Recommendations for improving prediction
Predicting biocontrol impact may be enhanced by improved quantification of key plant attributes. For example, mode of reproduction is an unreliable indicator of genetic diversity; for instance, despite being apomictic (Burdon & Marshall 1981), the genetic diversity of Ageratina adenophora is high in China, where biocontrol is ineffective (Wan et al. 2010). The genetic diversity of a weed population can be directly estimated using molecular techniques (Amsellem et al. 2000), but this has rarely been performed. Moreover, some plants may not be perceived to be weedy or undesirable in their native ranges, even if they are abundant there. Rather than relying on the factor ‘weed in native range’ as a surrogate for abundance in the native range, it is preferable to quantify the relative abundance of a weed and its native and introduced ranges, and this has also rarely been attempted (Hinz & Schwarzlaender 2004; Hierro, Maron & Callaway 2005).

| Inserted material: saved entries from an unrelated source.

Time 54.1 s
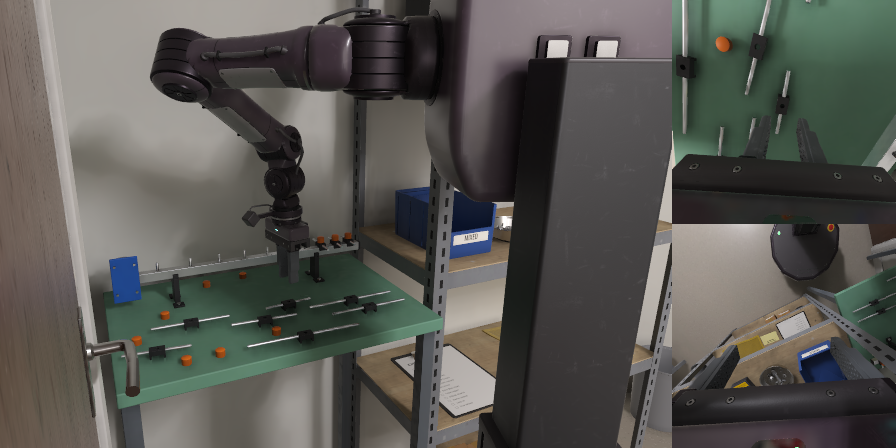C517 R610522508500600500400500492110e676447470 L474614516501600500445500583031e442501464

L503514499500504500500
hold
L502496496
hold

Our preliminary analysis of the predictive power of previous control programmes suggests that this effect deserves further investigation to improve predictive performance. It is possible that our model could be improved with the inclusion of information on the outcome of previous programmes in other regions. Note, the only predictive ability evident in Fig. 6 is the perfect correlation between success in the pioneering programme and repeat programmes, but our data base contained only two-failed biocontrol programmes; therefore, conclusions about this effect await further research. For those programmes with success in pioneer programmes followed by success in further programmes, there is no relationship between the proportional reduction in the pioneering programme and the repeat programmes evident from our data.

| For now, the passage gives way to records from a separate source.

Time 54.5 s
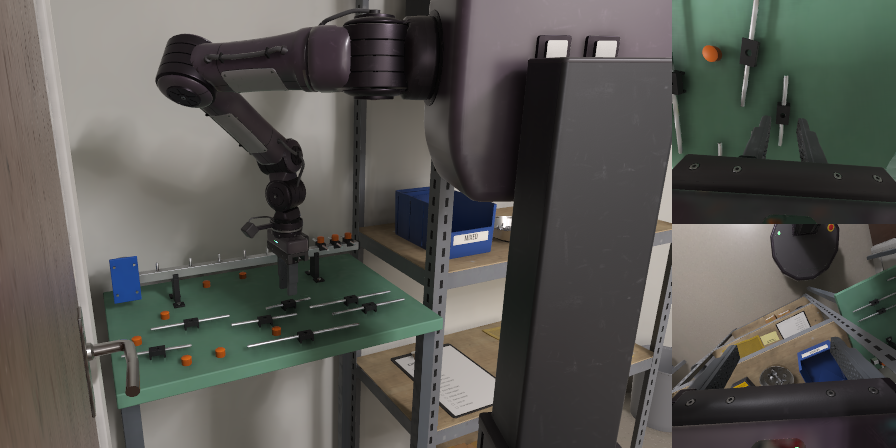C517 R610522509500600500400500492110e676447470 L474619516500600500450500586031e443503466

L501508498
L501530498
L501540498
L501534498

Recommendations for improving target prioritisation
An analysis of the return on investment of Australian weed biocontrol programmes indicated that a minor reduction in a highly important weed can result in greater economic benefits, compared to the complete control of a relatively minor weed (Page & Lacey 2006). Moreover, the impacts of some alien invasive species cannot be minimised without integrating biocontrol with other management practices (Moran, Hoffmann & Zimmermann 2005). There is a risk, therefore, that by emphasising ‘impact score’, our system will lead to greater focus on picking ‘winners’ and even less emphasis on the potential benefits of biocontrol when integrated with other options. The predictions generated by our model should not, therefore, be used slavishly to select the programmes that are most likely to succeed without due consideration of the importance of the candidate target weeds and the potential for biocontrol to play a role in integrated weed management (Paynter & Flanagan 2004). Species that are predicted to be difficult targets should be targeted for biocontrol, provided they are sufficiently important to ensure that the increased risk of failure is offset by the greater benefits of success. Our results from Fig. 6 indicate that the success of previous programmes on the same species may be a very useful predictor of biocontrol success, so this effect warrants better quantification and testing.